The constitution of the society provides, among other things, as follows: “The object of the Austrian Benevolent Society of San José shall be relief of the sick members, the interment of the deceased members, the moral tuition of each other, and the propagation of general intelligence, unity, friendship, and brotherly love among all members.” Article II, section 1, provides as follows: “Any member who shall violate any of the principles of the society or offend against the constitution, bylaws, or rules of the society shall be fined and reprimanded or expelled as the by-laws may direct or the society determine.” Article XV, section 5, leaving out those parts of it not pertinent here, is as follows: “If any member shall .... be guilty of improper conduct, either in or out of the hall, .... he shall be fined, suspended, or expelled at the discretion of the society.”

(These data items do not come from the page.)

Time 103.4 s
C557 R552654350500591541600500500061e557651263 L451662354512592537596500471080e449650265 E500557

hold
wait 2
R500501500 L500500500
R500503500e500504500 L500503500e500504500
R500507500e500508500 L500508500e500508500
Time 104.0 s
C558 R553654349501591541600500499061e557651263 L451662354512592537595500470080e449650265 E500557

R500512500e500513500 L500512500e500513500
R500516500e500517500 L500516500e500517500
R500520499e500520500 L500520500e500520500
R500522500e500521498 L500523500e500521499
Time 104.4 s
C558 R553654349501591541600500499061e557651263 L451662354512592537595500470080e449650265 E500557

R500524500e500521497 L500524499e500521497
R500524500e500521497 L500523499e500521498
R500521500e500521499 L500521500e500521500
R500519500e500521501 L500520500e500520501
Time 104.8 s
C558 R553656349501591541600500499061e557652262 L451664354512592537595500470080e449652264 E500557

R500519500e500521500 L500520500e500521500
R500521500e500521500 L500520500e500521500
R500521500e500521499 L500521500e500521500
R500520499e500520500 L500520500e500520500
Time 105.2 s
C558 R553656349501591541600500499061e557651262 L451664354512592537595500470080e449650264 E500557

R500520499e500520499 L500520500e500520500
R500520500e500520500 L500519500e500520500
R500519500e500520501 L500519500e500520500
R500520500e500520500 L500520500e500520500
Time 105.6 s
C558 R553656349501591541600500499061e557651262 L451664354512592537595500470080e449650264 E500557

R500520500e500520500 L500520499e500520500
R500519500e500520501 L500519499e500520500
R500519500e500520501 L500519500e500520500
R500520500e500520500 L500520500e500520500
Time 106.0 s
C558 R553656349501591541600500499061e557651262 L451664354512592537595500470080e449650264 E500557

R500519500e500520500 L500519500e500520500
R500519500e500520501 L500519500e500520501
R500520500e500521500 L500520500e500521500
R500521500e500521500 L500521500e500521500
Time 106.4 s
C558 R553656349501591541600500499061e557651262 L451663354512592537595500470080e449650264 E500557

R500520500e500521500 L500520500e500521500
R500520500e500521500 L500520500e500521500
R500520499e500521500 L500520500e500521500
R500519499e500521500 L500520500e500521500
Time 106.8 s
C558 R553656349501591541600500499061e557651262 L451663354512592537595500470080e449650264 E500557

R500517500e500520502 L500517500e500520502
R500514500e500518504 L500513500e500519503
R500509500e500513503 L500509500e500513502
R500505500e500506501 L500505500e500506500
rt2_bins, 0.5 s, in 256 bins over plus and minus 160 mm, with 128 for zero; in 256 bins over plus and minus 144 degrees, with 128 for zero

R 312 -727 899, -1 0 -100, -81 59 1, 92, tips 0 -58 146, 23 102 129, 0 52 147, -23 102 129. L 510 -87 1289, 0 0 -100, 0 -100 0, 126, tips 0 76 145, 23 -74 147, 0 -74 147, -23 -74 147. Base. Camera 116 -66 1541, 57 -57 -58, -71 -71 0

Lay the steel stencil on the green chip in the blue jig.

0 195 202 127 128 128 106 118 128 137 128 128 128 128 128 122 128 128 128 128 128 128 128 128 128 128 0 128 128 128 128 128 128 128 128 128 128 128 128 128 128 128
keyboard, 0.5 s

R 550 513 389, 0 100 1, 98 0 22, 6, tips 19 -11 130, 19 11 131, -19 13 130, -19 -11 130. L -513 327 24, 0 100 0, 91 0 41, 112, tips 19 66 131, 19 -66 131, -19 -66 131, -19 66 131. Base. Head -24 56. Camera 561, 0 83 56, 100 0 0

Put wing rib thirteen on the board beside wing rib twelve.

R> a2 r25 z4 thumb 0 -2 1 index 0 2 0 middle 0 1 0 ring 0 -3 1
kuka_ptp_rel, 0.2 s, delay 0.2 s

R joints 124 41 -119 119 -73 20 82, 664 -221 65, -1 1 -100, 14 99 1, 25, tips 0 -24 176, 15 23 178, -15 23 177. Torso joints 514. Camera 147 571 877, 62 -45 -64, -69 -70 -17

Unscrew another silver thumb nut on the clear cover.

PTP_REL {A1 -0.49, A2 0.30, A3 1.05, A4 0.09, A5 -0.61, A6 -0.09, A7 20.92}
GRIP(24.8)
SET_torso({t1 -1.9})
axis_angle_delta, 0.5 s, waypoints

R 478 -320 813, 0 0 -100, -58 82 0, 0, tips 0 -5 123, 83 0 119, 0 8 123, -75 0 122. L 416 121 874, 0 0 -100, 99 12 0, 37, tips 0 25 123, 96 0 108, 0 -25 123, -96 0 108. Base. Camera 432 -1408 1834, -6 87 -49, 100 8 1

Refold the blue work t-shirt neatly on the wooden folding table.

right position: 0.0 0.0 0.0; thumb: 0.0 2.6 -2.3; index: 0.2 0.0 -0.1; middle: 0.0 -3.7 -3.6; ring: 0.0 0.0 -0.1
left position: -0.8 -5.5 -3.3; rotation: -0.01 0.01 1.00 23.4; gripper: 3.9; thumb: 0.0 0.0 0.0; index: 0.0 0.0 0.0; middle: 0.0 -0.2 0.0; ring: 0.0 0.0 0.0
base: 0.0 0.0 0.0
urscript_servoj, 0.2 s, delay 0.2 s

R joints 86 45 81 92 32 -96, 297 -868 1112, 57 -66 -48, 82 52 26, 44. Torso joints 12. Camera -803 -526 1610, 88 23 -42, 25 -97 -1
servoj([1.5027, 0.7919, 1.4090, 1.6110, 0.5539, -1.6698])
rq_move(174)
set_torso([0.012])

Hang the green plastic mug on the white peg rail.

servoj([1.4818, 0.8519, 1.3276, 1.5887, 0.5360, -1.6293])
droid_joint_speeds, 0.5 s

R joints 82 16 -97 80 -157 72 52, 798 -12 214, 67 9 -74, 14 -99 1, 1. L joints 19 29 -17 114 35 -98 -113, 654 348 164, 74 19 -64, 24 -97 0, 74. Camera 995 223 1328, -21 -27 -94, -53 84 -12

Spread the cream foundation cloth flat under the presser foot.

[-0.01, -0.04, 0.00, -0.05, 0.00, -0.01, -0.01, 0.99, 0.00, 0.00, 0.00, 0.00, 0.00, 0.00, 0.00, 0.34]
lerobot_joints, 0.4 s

*76The charge against respondent upon which he -was expelled was made by A. Anticevich, a member of the society, and is as* follows:
“San José, May 14, 1895.
“To the president, vice-president, officers, and members of the Austrian Benevolent Society of San José.
“Sirs and brothers: I here, by this present, bring a formal charge against Bro. N. Josich. On the evening of April 9, 1895, I went to Bro. N. Josich’s house on an official visit (visiting committee) to inquire as to the state of his health and make report on that same evening to the society. Bro. N. Josich received me somewhat cold, and after I had asked him how is his health was he answer me, ‘There is a lot of sons of dogs/ I reply, ‘No,. Nick/ and he answer, ‘Yeas, Anticivich, their are lots of yours/ Now, brother president, officers, and members, I do bring a charge to Bro. N. Josich for such language use to one officer of our society. Fraternally yours,
“A. ANTICEVICH.”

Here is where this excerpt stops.